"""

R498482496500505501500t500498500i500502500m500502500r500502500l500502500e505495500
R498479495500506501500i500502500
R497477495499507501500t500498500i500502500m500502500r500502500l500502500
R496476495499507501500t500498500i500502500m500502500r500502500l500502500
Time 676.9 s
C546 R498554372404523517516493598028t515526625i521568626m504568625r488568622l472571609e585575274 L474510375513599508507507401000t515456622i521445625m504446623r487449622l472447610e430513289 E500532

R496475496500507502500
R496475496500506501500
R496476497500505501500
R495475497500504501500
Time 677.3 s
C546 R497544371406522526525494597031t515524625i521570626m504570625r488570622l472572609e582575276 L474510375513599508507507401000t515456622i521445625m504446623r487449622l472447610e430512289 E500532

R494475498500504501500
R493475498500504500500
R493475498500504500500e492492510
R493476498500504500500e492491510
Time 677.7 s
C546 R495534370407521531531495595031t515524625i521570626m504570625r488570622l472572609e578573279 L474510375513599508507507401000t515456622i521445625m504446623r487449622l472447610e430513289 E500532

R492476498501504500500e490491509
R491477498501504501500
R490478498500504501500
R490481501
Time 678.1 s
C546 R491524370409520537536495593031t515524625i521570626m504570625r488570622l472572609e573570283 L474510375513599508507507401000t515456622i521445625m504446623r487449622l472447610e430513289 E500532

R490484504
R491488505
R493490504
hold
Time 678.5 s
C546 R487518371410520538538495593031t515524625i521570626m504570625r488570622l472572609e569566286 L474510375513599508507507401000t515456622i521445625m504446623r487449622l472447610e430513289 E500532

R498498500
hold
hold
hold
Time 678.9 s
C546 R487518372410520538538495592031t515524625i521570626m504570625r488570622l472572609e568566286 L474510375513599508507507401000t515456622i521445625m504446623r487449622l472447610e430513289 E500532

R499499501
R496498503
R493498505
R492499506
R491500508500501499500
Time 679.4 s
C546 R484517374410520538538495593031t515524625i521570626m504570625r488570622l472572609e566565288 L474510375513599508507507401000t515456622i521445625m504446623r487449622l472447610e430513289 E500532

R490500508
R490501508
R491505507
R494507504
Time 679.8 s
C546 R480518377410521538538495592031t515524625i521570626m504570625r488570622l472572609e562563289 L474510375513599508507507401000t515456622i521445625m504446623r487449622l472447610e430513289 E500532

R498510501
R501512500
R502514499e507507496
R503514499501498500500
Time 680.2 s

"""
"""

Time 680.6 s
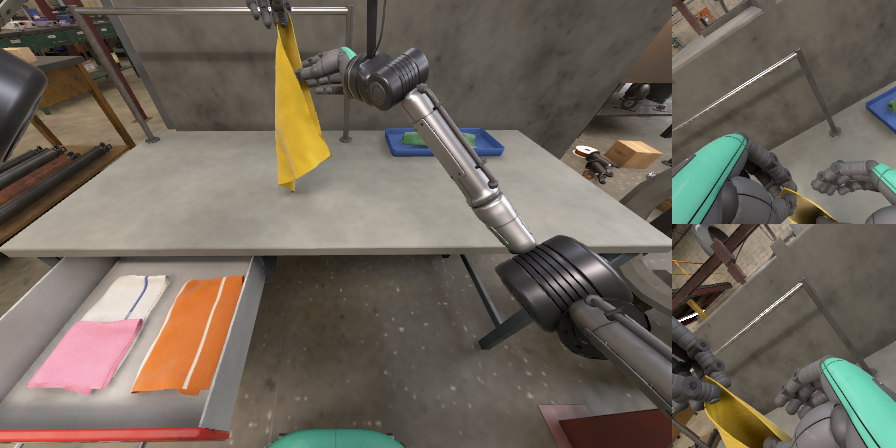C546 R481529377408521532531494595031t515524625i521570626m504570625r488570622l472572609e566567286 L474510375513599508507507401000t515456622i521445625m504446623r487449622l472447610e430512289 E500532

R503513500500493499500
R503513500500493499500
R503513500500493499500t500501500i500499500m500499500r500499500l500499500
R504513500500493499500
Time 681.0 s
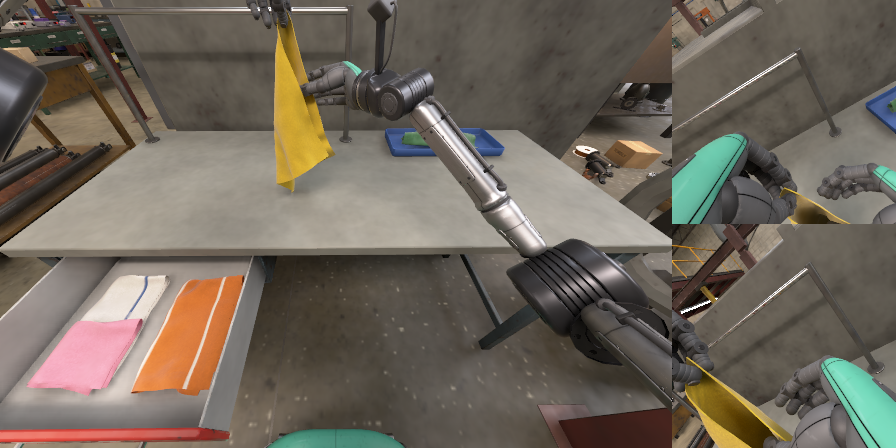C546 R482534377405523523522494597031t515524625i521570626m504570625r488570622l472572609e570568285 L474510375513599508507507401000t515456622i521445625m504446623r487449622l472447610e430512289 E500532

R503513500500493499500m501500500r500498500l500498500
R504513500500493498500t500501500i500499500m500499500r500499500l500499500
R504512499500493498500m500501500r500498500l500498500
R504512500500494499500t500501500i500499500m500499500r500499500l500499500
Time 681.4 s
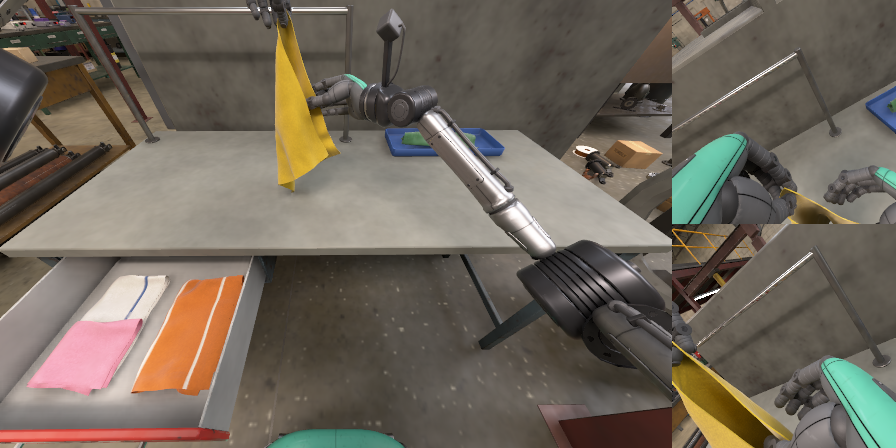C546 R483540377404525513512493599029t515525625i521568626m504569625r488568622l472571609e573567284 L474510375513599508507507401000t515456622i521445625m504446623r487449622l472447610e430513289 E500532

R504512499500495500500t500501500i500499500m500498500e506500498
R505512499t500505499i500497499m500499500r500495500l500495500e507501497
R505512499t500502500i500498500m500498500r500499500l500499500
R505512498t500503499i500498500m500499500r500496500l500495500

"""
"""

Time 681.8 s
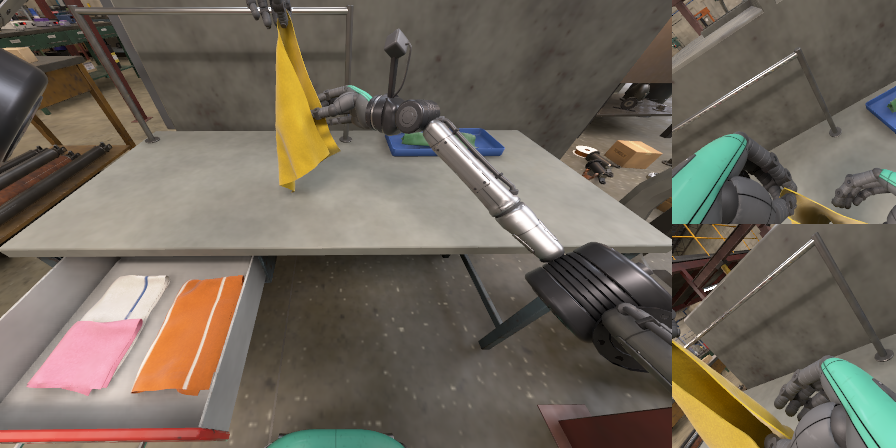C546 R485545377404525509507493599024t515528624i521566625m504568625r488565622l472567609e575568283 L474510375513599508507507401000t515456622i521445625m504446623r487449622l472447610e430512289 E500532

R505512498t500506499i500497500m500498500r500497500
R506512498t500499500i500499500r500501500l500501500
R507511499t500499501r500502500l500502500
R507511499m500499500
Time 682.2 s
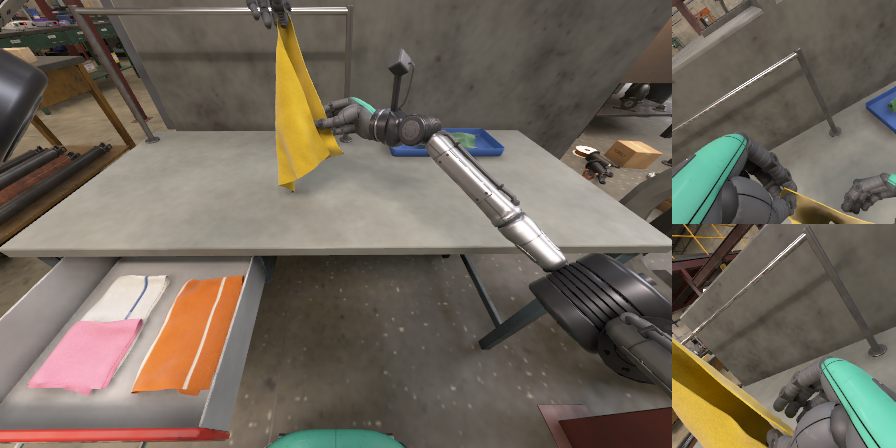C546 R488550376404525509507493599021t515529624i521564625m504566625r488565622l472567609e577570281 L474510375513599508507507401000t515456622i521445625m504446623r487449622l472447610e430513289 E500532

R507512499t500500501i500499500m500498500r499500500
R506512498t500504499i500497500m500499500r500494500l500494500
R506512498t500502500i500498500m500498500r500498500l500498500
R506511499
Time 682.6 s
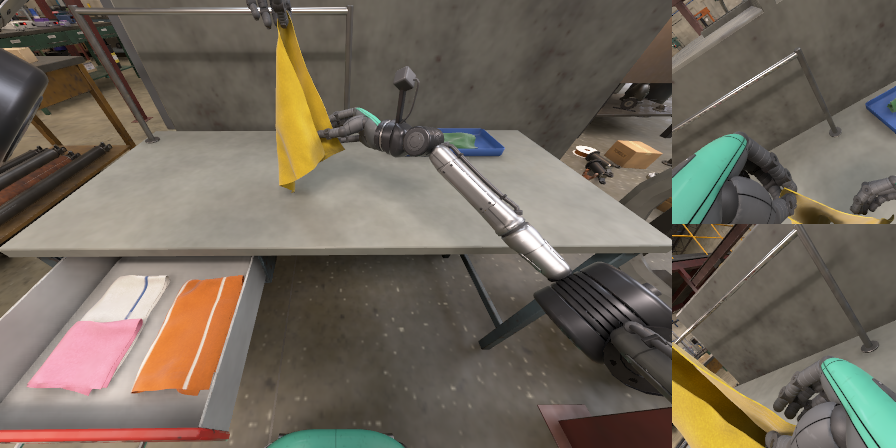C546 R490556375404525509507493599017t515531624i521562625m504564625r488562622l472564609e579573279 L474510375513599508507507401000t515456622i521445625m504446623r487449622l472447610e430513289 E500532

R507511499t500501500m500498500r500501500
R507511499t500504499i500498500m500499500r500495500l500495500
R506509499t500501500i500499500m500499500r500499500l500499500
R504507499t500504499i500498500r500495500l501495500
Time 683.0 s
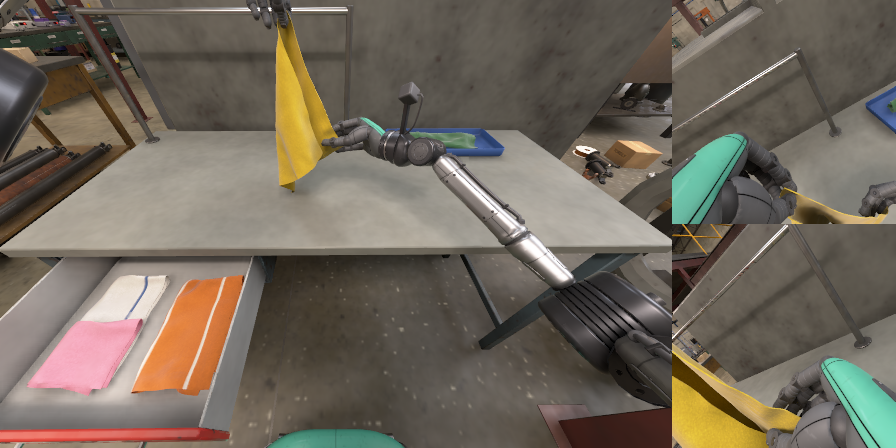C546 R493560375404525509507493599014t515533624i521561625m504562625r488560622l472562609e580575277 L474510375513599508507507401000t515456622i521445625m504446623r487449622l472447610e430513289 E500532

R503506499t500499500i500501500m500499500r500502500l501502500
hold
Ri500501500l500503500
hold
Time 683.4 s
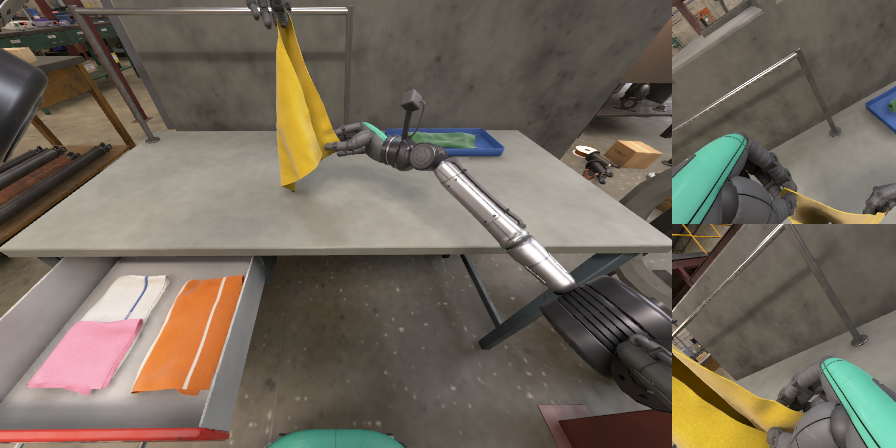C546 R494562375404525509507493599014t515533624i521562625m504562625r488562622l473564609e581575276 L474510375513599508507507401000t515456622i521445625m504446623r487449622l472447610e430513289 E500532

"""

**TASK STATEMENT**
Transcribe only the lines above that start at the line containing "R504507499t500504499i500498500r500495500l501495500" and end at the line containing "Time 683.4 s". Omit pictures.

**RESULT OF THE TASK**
R504507499t500504499i500498500r500495500l501495500
Time 683.0 s
C546 R493560375404525509507493599014t515533624i521561625m504562625r488560622l472562609e580575277 L474510375513599508507507401000t515456622i521445625m504446623r487449622l472447610e430513289 E500532

R503506499t500499500i500501500m500499500r500502500l501502500
hold
Ri500501500l500503500
hold
Time 683.4 s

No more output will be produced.